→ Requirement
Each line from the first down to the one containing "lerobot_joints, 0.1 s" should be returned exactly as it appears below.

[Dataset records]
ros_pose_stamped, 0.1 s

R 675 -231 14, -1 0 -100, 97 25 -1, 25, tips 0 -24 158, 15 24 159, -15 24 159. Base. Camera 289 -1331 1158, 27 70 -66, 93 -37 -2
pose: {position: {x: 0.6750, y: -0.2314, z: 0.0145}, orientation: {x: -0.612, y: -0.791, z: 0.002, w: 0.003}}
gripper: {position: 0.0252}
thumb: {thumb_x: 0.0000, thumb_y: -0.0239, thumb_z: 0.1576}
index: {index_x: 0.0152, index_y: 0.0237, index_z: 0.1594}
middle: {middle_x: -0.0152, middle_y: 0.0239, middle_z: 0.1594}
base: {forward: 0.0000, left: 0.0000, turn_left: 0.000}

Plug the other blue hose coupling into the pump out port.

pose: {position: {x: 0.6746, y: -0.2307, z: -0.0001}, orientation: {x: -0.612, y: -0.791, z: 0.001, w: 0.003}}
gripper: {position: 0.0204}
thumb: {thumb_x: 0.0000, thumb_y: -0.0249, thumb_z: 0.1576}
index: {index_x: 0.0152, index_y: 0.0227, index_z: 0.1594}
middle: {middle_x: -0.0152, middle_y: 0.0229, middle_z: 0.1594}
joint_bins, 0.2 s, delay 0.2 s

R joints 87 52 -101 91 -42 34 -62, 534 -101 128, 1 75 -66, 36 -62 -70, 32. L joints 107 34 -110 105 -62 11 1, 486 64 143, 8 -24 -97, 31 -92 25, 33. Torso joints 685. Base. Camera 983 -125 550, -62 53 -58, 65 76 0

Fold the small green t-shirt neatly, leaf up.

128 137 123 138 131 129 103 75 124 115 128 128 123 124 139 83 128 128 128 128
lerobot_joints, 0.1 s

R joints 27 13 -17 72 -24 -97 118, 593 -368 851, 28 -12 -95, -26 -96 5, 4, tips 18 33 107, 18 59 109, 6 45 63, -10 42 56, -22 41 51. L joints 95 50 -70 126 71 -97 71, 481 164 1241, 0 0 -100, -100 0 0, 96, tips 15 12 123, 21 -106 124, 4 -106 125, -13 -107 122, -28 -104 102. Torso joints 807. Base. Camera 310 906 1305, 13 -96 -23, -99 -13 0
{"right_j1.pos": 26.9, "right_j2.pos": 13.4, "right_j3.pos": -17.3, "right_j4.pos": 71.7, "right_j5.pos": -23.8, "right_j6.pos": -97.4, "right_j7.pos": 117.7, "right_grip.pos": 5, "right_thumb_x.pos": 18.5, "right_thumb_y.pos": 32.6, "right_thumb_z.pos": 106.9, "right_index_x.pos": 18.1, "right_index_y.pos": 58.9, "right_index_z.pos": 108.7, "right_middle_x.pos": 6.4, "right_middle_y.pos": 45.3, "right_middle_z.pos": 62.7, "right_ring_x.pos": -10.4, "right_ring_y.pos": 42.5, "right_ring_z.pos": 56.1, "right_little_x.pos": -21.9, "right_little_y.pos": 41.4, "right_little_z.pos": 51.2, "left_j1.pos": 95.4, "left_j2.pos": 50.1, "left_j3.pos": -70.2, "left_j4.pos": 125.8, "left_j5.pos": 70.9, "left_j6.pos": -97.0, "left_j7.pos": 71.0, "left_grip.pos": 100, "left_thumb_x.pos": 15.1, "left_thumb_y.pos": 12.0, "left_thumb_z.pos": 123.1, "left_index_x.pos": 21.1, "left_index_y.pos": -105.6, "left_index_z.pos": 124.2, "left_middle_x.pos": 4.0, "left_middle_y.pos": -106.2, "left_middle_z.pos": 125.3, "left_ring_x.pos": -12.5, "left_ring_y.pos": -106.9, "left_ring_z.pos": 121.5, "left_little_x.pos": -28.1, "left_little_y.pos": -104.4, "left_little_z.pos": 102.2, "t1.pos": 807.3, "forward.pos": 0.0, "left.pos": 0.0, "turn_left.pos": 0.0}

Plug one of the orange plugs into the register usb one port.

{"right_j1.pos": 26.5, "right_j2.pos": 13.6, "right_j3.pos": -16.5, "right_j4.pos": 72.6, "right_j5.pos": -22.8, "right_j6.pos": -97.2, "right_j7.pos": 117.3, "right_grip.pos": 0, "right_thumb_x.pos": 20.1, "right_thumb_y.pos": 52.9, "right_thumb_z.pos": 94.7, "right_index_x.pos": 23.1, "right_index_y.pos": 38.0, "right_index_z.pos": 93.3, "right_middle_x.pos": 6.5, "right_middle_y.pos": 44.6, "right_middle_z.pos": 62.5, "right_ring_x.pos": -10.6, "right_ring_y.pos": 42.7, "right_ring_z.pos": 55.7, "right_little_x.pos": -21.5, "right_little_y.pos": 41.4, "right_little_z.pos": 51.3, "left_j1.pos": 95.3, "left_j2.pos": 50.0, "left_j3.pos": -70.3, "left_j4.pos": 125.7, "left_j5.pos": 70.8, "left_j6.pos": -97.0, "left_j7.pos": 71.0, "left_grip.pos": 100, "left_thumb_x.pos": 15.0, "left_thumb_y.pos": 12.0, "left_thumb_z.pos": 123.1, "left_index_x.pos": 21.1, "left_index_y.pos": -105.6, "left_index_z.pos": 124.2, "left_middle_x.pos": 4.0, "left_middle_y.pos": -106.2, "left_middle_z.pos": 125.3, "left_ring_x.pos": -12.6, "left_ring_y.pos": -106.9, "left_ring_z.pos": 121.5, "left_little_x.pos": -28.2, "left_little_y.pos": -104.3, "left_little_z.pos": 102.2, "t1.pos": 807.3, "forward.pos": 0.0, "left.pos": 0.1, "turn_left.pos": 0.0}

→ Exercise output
ros_pose_stamped, 0.1 s

R 675 -231 14, -1 0 -100, 97 25 -1, 25, tips 0 -24 158, 15 24 159, -15 24 159. Base. Camera 289 -1331 1158, 27 70 -66, 93 -37 -2
pose: {position: {x: 0.6750, y: -0.2314, z: 0.0145}, orientation: {x: -0.612, y: -0.791, z: 0.002, w: 0.003}}
gripper: {position: 0.0252}
thumb: {thumb_x: 0.0000, thumb_y: -0.0239, thumb_z: 0.1576}
index: {index_x: 0.0152, index_y: 0.0237, index_z: 0.1594}
middle: {middle_x: -0.0152, middle_y: 0.0239, middle_z: 0.1594}
base: {forward: 0.0000, left: 0.0000, turn_left: 0.000}

Plug the other blue hose coupling into the pump out port.

pose: {position: {x: 0.6746, y: -0.2307, z: -0.0001}, orientation: {x: -0.612, y: -0.791, z: 0.001, w: 0.003}}
gripper: {position: 0.0204}
thumb: {thumb_x: 0.0000, thumb_y: -0.0249, thumb_z: 0.1576}
index: {index_x: 0.0152, index_y: 0.0227, index_z: 0.1594}
middle: {middle_x: -0.0152, middle_y: 0.0229, middle_z: 0.1594}
joint_bins, 0.2 s, delay 0.2 s

R joints 87 52 -101 91 -42 34 -62, 534 -101 128, 1 75 -66, 36 -62 -70, 32. L joints 107 34 -110 105 -62 11 1, 486 64 143, 8 -24 -97, 31 -92 25, 33. Torso joints 685. Base. Camera 983 -125 550, -62 53 -58, 65 76 0

Fold the small green t-shirt neatly, leaf up.

128 137 123 138 131 129 103 75 124 115 128 128 123 124 139 83 128 128 128 128
lerobot_joints, 0.1 s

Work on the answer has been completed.